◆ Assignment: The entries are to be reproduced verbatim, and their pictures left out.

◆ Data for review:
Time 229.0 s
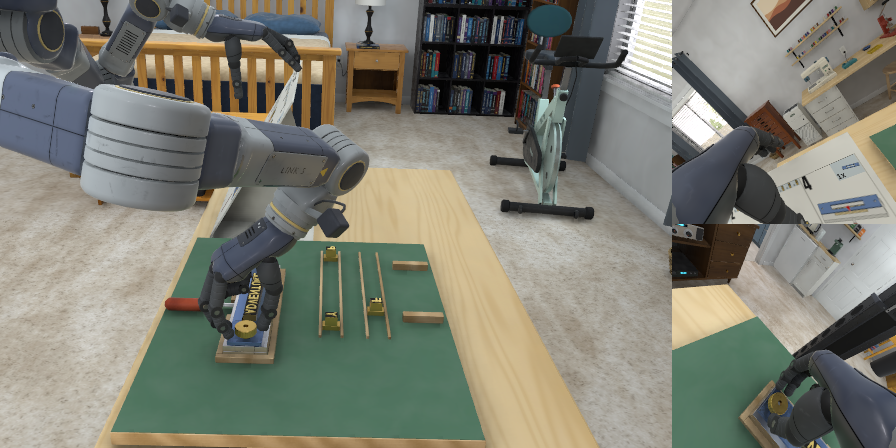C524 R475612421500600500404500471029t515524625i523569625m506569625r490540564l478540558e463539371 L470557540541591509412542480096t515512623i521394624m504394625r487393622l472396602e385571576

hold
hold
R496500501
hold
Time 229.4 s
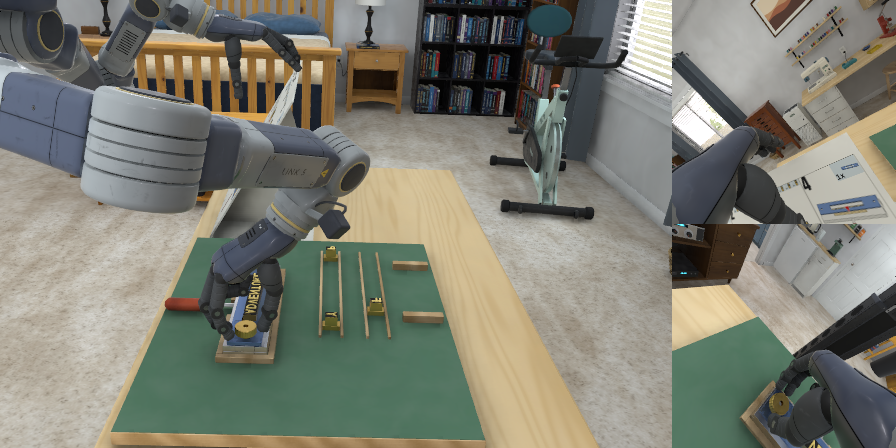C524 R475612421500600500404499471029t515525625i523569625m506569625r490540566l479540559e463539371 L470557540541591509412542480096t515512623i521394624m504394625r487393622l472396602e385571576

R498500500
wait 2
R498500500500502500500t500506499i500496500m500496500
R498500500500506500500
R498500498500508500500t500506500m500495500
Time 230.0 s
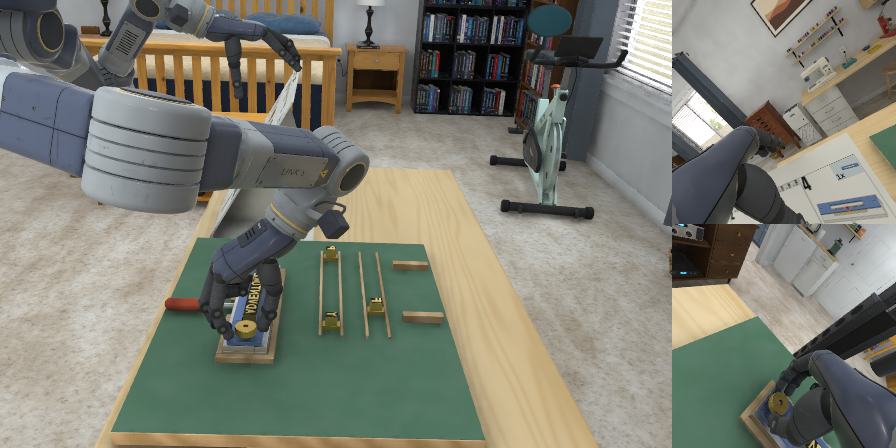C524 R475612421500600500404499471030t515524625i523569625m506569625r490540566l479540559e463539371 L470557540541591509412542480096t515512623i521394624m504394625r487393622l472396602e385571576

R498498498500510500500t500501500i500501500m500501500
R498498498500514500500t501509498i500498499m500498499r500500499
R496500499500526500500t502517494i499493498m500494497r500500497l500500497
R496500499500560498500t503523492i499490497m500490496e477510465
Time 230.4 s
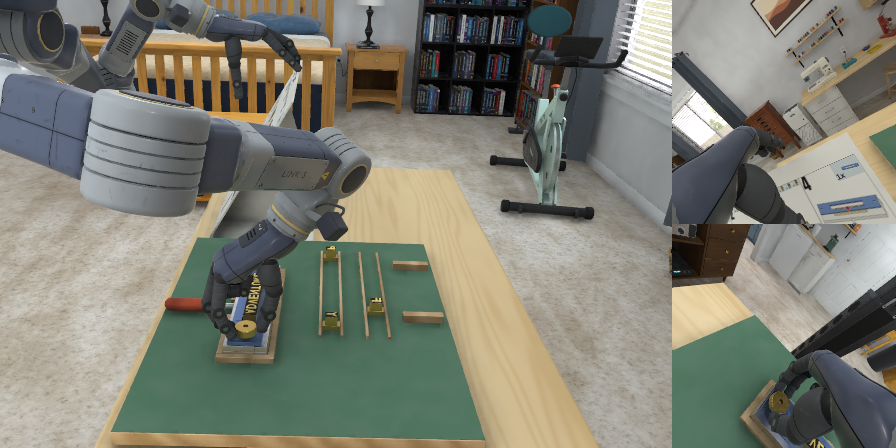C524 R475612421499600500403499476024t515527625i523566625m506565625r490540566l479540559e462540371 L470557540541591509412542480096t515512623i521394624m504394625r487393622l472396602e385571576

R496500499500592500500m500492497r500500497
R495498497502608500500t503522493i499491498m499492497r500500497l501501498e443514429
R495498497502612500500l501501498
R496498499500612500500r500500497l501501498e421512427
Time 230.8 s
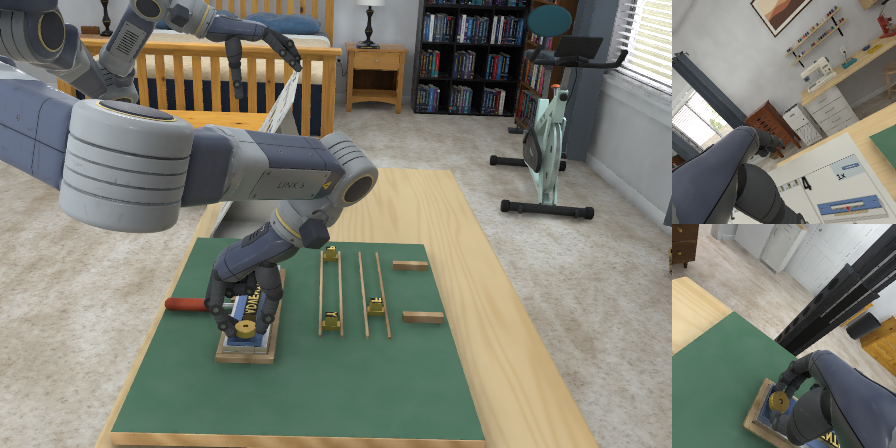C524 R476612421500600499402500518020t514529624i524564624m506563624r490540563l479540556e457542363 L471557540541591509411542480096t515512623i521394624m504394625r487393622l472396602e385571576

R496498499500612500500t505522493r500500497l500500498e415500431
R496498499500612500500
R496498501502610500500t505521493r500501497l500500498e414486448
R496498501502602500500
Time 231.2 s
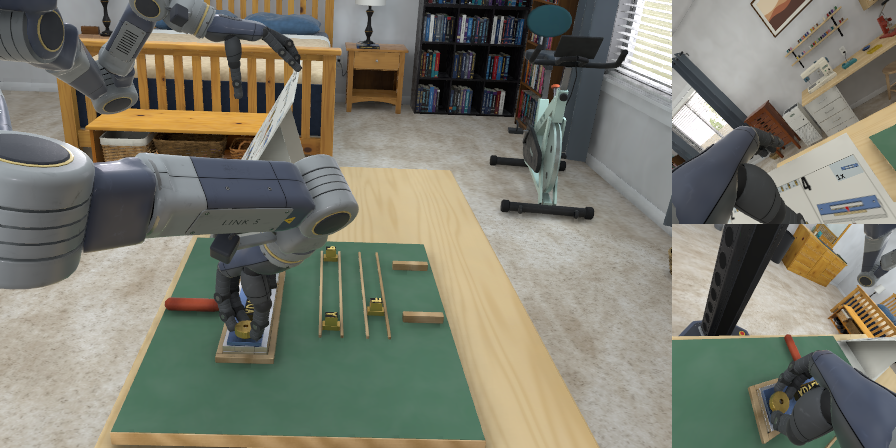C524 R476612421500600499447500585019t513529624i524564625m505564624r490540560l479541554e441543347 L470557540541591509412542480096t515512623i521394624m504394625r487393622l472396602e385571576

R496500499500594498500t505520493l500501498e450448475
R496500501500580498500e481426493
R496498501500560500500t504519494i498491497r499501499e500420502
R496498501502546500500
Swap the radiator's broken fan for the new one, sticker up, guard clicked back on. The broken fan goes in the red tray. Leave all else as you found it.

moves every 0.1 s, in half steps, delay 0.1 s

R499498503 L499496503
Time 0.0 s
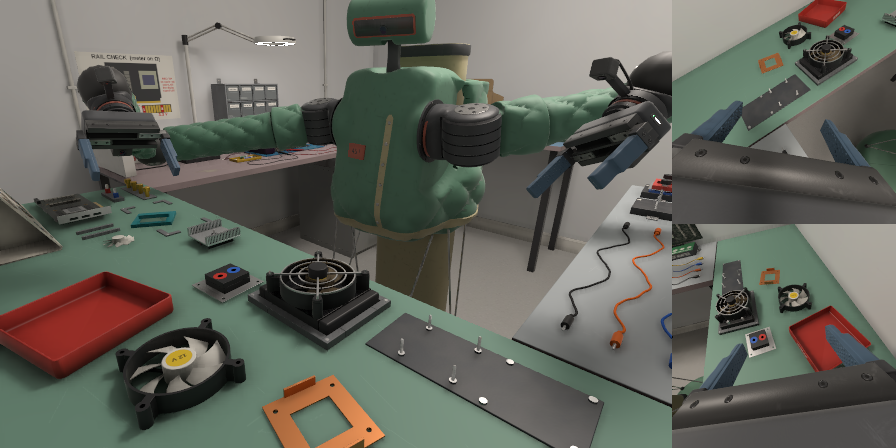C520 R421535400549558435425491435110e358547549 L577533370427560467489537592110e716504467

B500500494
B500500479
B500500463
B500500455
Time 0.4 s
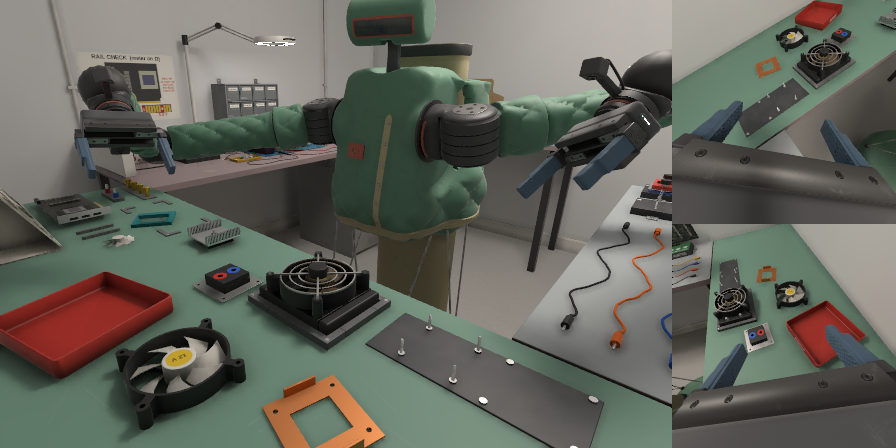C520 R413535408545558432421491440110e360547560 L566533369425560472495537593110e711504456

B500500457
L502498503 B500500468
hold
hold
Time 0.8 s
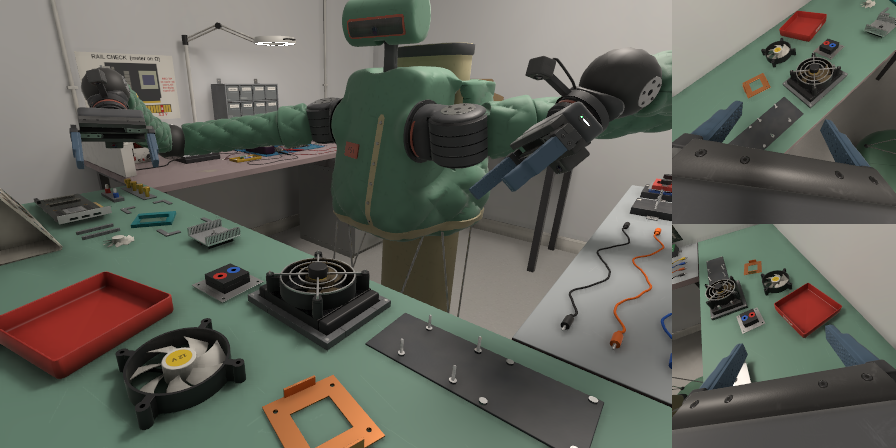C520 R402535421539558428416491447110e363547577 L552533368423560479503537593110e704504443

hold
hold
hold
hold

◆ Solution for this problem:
Time 229.0 s
C524 R475612421500600500404500471029t515524625i523569625m506569625r490540564l478540558e463539371 L470557540541591509412542480096t515512623i521394624m504394625r487393622l472396602e385571576

hold
hold
R496500501
hold
Time 229.4 s
C524 R475612421500600500404499471029t515525625i523569625m506569625r490540566l479540559e463539371 L470557540541591509412542480096t515512623i521394624m504394625r487393622l472396602e385571576

R498500500
wait 2
R498500500500502500500t500506499i500496500m500496500
R498500500500506500500
R498500498500508500500t500506500m500495500
Time 230.0 s
C524 R475612421500600500404499471030t515524625i523569625m506569625r490540566l479540559e463539371 L470557540541591509412542480096t515512623i521394624m504394625r487393622l472396602e385571576

R498498498500510500500t500501500i500501500m500501500
R498498498500514500500t501509498i500498499m500498499r500500499
R496500499500526500500t502517494i499493498m500494497r500500497l500500497
R496500499500560498500t503523492i499490497m500490496e477510465
Time 230.4 s
C524 R475612421499600500403499476024t515527625i523566625m506565625r490540566l479540559e462540371 L470557540541591509412542480096t515512623i521394624m504394625r487393622l472396602e385571576

R496500499500592500500m500492497r500500497
R495498497502608500500t503522493i499491498m499492497r500500497l501501498e443514429
R495498497502612500500l501501498
R496498499500612500500r500500497l501501498e421512427
Time 230.8 s
C524 R476612421500600499402500518020t514529624i524564624m506563624r490540563l479540556e457542363 L471557540541591509411542480096t515512623i521394624m504394625r487393622l472396602e385571576

R496498499500612500500t505522493r500500497l500500498e415500431
R496498499500612500500
R496498501502610500500t505521493r500501497l500500498e414486448
R496498501502602500500
Time 231.2 s
C524 R476612421500600499447500585019t513529624i524564625m505564624r490540560l479541554e441543347 L470557540541591509412542480096t515512623i521394624m504394625r487393622l472396602e385571576

R496500499500594498500t505520493l500501498e450448475
R496500501500580498500e481426493
R496498501500560500500t504519494i498491497r499501499e500420502
R496498501502546500500
Swap the radiator's broken fan for the new one, sticker up, guard clicked back on. The broken fan goes in the red tray. Leave all else as you found it.

moves every 0.1 s, in half steps, delay 0.1 s

R499498503 L499496503
Time 0.0 s
C520 R421535400549558435425491435110e358547549 L577533370427560467489537592110e716504467

B500500494
B500500479
B500500463
B500500455
Time 0.4 s
C520 R413535408545558432421491440110e360547560 L566533369425560472495537593110e711504456

B500500457
L502498503 B500500468
hold
hold
Time 0.8 s
C520 R402535421539558428416491447110e363547577 L552533368423560479503537593110e704504443

hold
hold
hold
hold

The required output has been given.